The table below summarizes the time and space complexities for hash table operations with separate chaining.

Operation Average Case Worst Case Notes
Insert O(1) O(n) Constant time if hash distributes evenly; worst case when all keys collide into one bucket
Search O(1) O(n) Hash to the bucket in O(1), then scan the chain; worst case all n keys in one chain
Delete O(1) O(n) Same as search: find the element, then remove it from the chain
Space O(n + m) n entries stored plus m buckets in the underlying array
Resize / Rehash O(n) All entries must be rehashed into the new array; amortized O(1) per insert

Quiz

Q1. What is the average time complexity of searching for a key in a hash table?

O(n)
O(1)
O(log n)
O(n log n)
On average, the hash function computes the bucket index in O(1) time, and with a good distribution, the chain in each bucket is very short (close to 1 element), giving O(1) lookup.

Q2. What happens when two different keys hash to the same bucket index?

The second key is discarded
The hash table throws an error
A collision occurs and must be resolved (e.g., chaining or open addressing)
The first key is overwritten by the second
When two keys hash to the same index, it is called a collision. The hash table uses a collision resolution strategy (such as chaining or open addressing) to store both entries.
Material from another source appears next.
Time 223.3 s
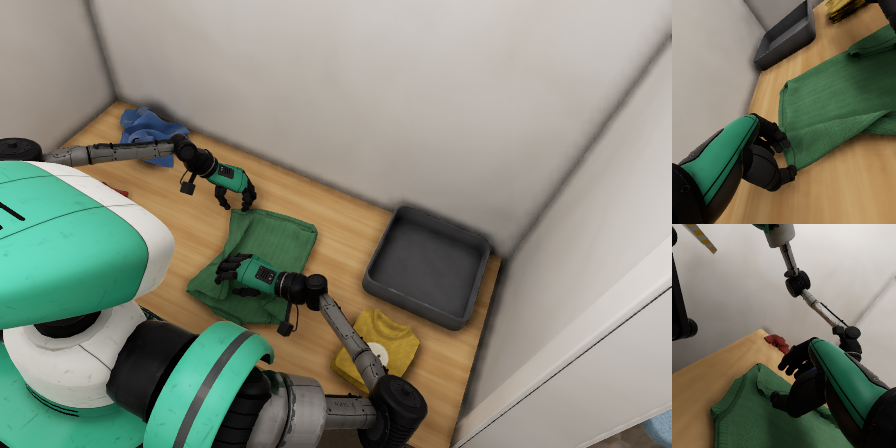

Neither is discarded or overwritten.

Q3. In separate chaining, what data structure is used at each bucket to handle collisions?
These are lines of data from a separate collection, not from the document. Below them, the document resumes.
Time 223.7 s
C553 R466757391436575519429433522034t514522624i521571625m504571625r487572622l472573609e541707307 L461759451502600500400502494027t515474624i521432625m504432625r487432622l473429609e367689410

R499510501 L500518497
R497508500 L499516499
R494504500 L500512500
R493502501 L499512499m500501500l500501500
A linked list (or similar collection)
A binary search tree
A stack
Another hash table
In separate chaining, each bucket stores a linked list (or sometimes a dynamic array) of all entries that hash to that index. When a collision occurs, the new entry is appended to the list at that bucket.

Q4. What is the worst-case time complexity of operations on a hash table?

O(1)
O(log n)
O(n log n)
O(n)
In the worst case, all n keys hash to the same bucket, forming a single chain of length n. Searching, inserting, or deleting then requires scanning the entire chain, which takes O(n) time.
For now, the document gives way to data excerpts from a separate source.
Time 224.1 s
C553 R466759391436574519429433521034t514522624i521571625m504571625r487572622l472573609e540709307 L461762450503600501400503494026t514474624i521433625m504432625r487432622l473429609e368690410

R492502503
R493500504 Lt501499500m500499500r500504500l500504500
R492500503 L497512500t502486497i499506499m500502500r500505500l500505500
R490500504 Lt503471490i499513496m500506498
Q5. What is the load factor of a hash table?

The number of buckets divided by the number of stored entries
The number of stored entries divided by the number of buckets
The maximum number of collisions in any single bucket
The percentage of buckets that are empty
The load factor is defined as n / m, where n is the number of entries stored and m is the number of buckets. A higher load factor means more collisions on average. Hash tables typically resize when the load factor exceeds a threshold (often 0.75).